There are two functions to think about here.

The first is the divisor function, $N \rightarrow d(N) := \#\{N$'s distinct divisors$\}$.

The second is the function $N \rightarrow 1 + \sqrt{N}$.

The issue with finding (necessarily square) integers $N$ for which $d(N)$ and $1+\sqrt{N}$ are equal is that the latter grows very quickly; in fact, we have equality iff $N \in \{2^2, 2^4\}$.
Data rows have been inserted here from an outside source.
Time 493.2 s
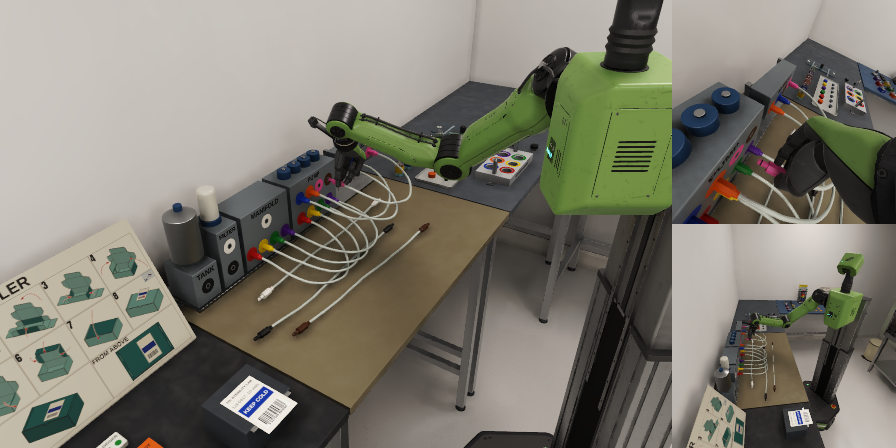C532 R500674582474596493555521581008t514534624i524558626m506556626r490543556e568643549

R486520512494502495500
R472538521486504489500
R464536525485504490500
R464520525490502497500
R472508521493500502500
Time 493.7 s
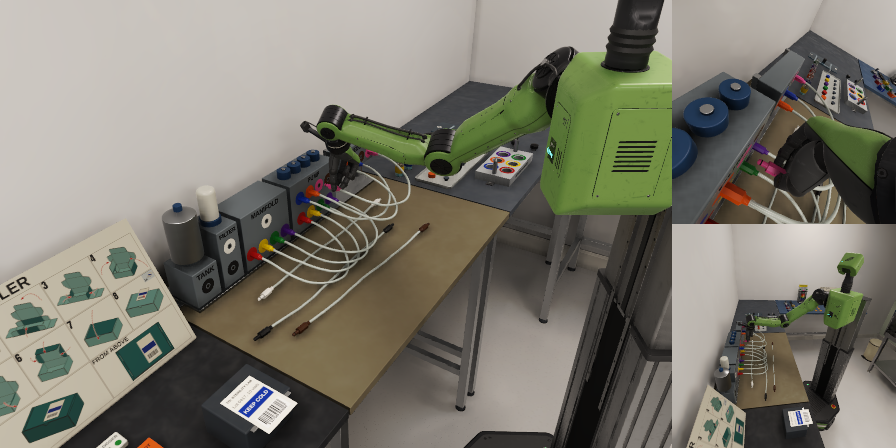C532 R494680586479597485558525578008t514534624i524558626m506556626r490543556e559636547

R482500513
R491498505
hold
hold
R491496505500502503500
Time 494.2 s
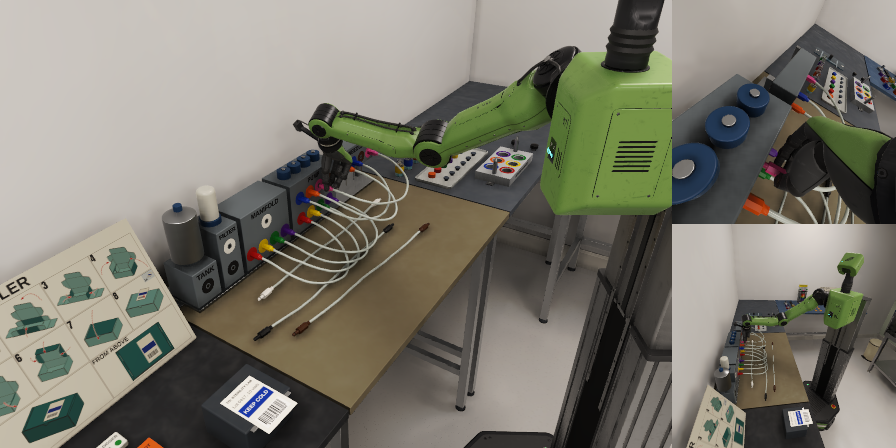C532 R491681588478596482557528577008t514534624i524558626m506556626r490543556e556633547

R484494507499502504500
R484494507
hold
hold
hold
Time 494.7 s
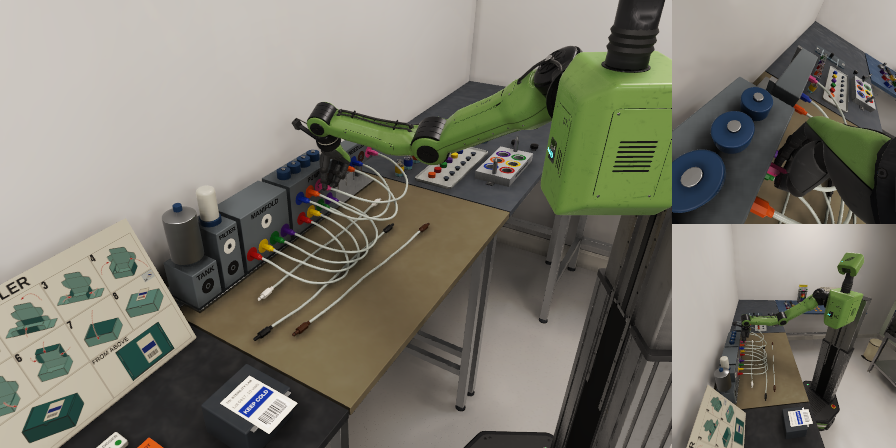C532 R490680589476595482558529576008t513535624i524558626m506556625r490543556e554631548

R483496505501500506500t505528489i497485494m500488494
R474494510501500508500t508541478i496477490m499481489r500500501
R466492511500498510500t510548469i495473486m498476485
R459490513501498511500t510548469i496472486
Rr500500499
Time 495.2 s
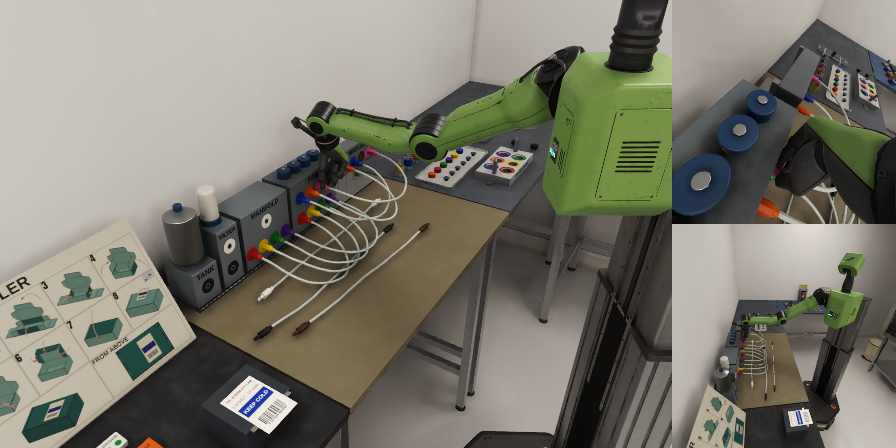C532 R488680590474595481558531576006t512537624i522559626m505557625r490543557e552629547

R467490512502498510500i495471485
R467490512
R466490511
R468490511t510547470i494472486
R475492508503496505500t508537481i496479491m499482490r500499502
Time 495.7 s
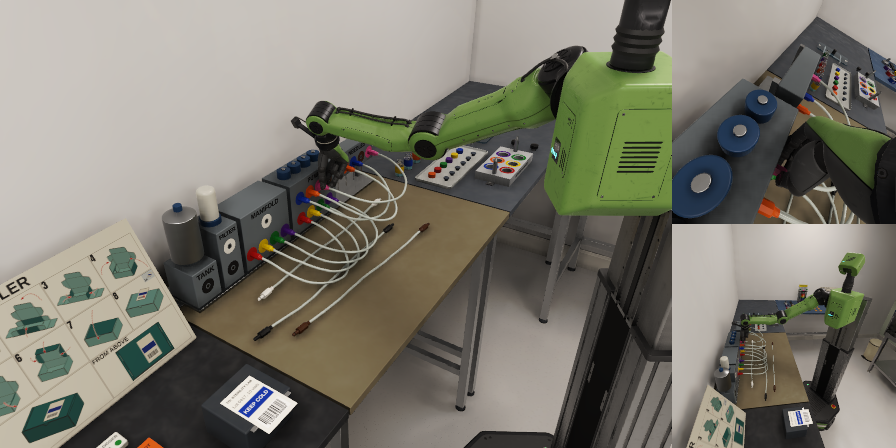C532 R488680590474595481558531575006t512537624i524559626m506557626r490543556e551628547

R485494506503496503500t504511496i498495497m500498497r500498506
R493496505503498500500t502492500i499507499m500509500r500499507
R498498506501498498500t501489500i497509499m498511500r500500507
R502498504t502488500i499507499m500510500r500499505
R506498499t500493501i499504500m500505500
For example, consider $5^2$: Then $d(5^2) = 2+1 = 3$, and $1+\sqrt{5^2} = 6$, where $6 > 3$.

Similarly, consider $7^4$: Then $d(7^4) = 4+1 = 5$, and $1 + \sqrt{7^4} = 50$, where $50 > 5$.

So if we consider a number like $N = 5^2 \cdot 7^4$, then $d(N) = 3 \cdot 5 = 15$, but $1 + \sqrt{N} = 246$.

In this way, one comes to see that we will almost always have $d(N) < 1 + \sqrt{N}$ by a fair bit.

The three exceptions to this (noting again that we want $N$ to be a perfect square so that its square root is an integer) are $2^2, 2^4,$ and $3^2$. Even with $N = 3^4$ we find $d(N) = 5 < 10 = 1 + \sqrt{N}$.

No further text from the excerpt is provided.